More comments inline.

Diego.

================
Comment at: lib/Transforms/Vectorize/LoopVectorize.cpp:8642
+
+     // TODO: It will be set to true when we introduce codegen support.
+     return false;
----------------
fhahn wrote:
> rengolin wrote:
> > hsaito wrote:
> > > dcaballe wrote:
> > > > rengolin wrote:
> > > > > I'm really uncomfortable with all these temporary code blocks that don't do anything...
> > > > > 
> > > > > They're really just hijacking the existing infrastructure without implementing as a VPlan.
> > > > > 
> > > > > I really thought the whole point of VPlans was that you wouldn't need to hack-it-up like we used to in the old vectoriser...
> > > > This is the entrance to the VPlan-native vectorization path. It's not doing anything yet because we are trying to follow an incremental approach by releasing relatively small patches that are easy to digest. This code will be functional (generating vector code) soon.
> > > > 
> > > > The code block is temporary as long as both vectorization paths co-exist but the final goal is to converge into a single one. This approach will allow us to incrementally and easily extend all the current inner loop vectorization functionality to support outer loops and, most importantly, doing so without destabilizing inner loop vectorization. We are really concerned about the latter and we think that this approach is a reasonable trade-off between safety and temporary code blocks.
> > > > 
> > > > If you want to discuss this further, I would recommend to move the discussion to the RFC thread so that everybody is aware of it: http://lists.llvm.org/pipermail/llvm-dev/2017-December/119523.html
> > > > 
> > > I'm working on the "converge into a singe one" side. At this point, I'm taking care of the ground work of moving the right things to the right places such that I don't have to include those "almost NFC" things as part of "expand VPlan's participation into innermost loop vectorization". Thank you for helping me do that with your reviews. We need to be able to build VPlan for the innermost loop vectorization right after Legal, for example, before we can remove the diverged code path at the beginning. In the meantime, the outer loop vectorization patch series will help people realize how much common things are there between innermost loop vectorization and outer loop vectorization, and more importantly, help people think how to write code that can work in both ways. 
> > > That's as much as I want to write about the approach we are taking, within this patch review. The rest of the discussions should happen on the above mentioned RFC. Thanks.
> > Ok, as above, just remove the comments and add a two-line comment summarising it.
> I am also slightly worried that people will come along and see this code and think that cost modelling and planning already works for outer loops, as it is used in the VPlan native path. But I think the comment makes it clear now.
> 
> I am not sure if it would be clearer/nicer to have clearer separation by having the code in separate functions rather than adding even more code to those already huge functions.
> I am not sure if it would be clearer/nicer to have clearer separation by having the code in separate functions rather than adding even more code to those already huge functions.

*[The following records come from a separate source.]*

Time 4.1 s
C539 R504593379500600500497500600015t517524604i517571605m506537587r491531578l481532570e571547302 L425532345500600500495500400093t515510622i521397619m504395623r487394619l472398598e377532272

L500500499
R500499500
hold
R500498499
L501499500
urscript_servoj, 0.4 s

Agreed, I could move these code to a separate function.

>rather than adding even more code to those already huge functions.

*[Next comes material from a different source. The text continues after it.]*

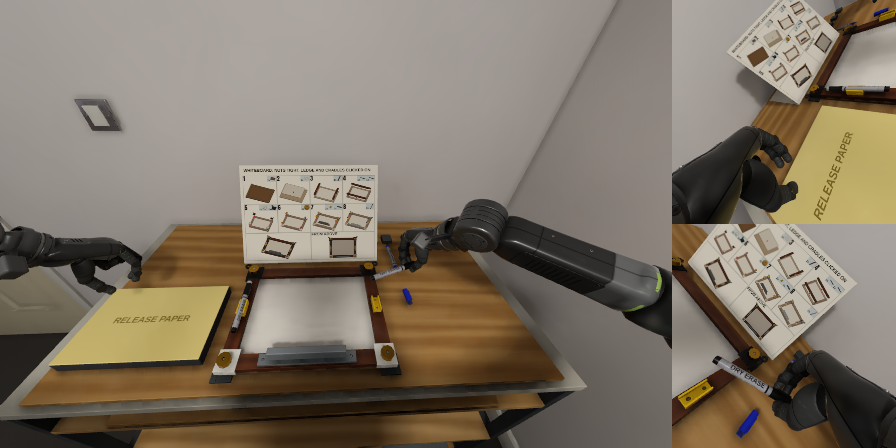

Are you talking about only this function or also some other ones?

================
Comment at: lib/Transforms/Vectorize/LoopVectorize.cpp:1661
+  bool canVectorizeLoopNestCFG(Loop *Lp);
+  /// Helper function to canVectorizeLoopNestCFG that returns true if the
+  /// pre-header, exiting and latch blocks of \p Lp (non-recursive) are
----------------
fhahn wrote:
> Maybe add a newline to separate the 2 functions. Not sure if calling it out as helper function is necessary. In a way, most functions here are helper functions :)
Sounds good! Thanks!

================
Comment at: lib/Transforms/Vectorize/LoopVectorize.cpp:5119
+// related to the loop latch because they don't affect the loop uniformity.
+static bool isUniformLoop(Loop *Lp, Loop *OuterLp) {
+  assert(Lp->getLoopLatch() && "Expected loop with a single latch.");
----------------
fhahn wrote:
> Work done here is potentially done multiple times for each loop, right? E.g. for deep loop nests, this will be called multiple times for the same Lp, but with different outer loops. 
> 
> Only a few checks here depend on the outer loop and I think ideally we would not check the same things again and again. For now those redundant checks are quite simple, but I think we should keep that issue in mind once we introduce more complex checks.
Good point. `OuterLp` will be fixed, at least in the short term while we only support explicit vectorization. Given that we are introducing support for divergent inner loops in the patch series #4, it's more likely that we don't need this function (or at least this function as is) before we introduce the engine to evaluate different outer loops.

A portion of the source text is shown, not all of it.